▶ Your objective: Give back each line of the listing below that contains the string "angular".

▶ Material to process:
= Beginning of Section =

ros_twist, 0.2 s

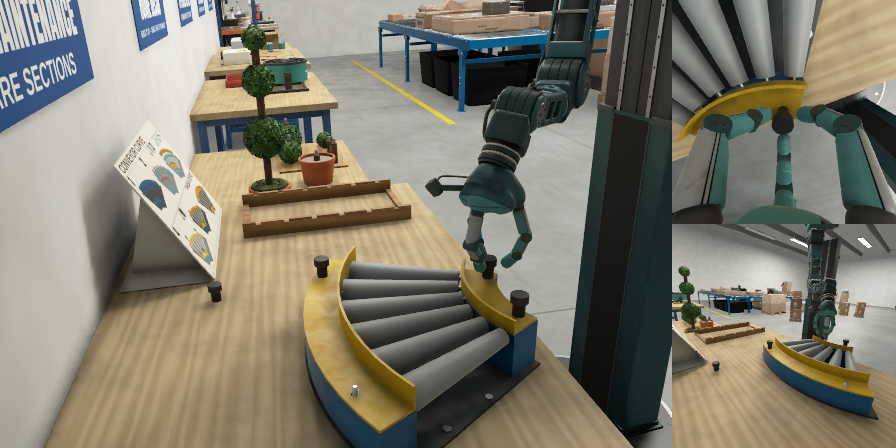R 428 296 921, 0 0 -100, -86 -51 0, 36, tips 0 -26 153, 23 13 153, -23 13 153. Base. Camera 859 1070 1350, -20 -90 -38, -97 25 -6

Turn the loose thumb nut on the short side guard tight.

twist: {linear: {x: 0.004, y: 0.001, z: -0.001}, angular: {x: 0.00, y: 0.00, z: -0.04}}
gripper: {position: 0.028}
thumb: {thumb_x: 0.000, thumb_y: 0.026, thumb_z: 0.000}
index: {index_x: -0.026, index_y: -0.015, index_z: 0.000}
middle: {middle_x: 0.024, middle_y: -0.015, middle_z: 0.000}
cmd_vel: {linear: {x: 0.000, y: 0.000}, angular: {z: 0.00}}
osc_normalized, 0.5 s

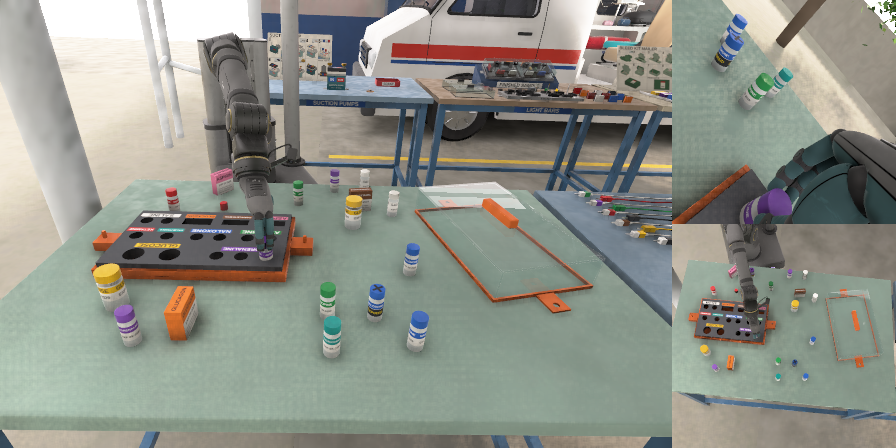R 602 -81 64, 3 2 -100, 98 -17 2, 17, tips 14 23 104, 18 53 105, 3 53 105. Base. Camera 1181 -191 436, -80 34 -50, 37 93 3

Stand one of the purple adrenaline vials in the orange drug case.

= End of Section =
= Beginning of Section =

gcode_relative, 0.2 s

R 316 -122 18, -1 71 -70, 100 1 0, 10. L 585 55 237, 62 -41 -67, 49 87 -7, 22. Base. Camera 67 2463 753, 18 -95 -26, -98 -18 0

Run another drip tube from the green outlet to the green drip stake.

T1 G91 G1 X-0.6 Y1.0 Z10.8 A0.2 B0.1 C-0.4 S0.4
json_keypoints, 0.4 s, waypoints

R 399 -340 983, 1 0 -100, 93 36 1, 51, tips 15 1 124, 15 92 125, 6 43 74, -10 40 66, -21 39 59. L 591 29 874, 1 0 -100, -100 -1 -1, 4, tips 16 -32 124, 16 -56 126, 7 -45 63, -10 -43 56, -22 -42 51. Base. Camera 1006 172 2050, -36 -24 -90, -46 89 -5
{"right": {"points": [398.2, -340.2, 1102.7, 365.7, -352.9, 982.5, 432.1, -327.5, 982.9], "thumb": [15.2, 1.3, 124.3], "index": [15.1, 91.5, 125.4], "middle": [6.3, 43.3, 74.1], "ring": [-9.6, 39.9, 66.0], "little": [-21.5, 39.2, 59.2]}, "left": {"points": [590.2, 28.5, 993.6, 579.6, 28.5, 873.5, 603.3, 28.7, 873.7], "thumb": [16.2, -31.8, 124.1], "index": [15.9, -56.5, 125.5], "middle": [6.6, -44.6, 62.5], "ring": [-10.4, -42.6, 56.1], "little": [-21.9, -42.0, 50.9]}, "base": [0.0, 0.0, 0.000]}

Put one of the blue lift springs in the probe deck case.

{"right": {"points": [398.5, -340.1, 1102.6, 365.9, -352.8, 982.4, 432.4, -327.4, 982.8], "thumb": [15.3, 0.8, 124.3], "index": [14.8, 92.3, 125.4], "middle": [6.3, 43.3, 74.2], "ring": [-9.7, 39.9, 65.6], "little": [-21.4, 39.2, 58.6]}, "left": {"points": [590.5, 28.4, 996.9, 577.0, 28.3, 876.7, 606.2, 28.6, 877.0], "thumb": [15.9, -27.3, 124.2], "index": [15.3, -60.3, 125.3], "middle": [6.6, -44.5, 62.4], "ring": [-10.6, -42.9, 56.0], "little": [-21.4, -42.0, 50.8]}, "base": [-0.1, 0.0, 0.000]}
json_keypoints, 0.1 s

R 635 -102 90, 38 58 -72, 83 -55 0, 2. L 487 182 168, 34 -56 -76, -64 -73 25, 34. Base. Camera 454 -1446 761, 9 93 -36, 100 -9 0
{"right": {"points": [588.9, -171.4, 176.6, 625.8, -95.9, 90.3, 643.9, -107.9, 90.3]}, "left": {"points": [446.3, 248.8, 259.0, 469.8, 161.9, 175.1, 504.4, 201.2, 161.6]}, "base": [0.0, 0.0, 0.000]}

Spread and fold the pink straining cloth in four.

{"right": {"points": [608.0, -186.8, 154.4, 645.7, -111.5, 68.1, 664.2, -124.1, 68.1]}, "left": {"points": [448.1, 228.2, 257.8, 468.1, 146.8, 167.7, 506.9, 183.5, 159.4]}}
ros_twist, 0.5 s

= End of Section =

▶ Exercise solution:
twist: {linear: {x: 0.004, y: 0.001, z: -0.001}, angular: {x: 0.00, y: 0.00, z: -0.04}}
cmd_vel: {linear: {x: 0.000, y: 0.000}, angular: {z: 0.00}}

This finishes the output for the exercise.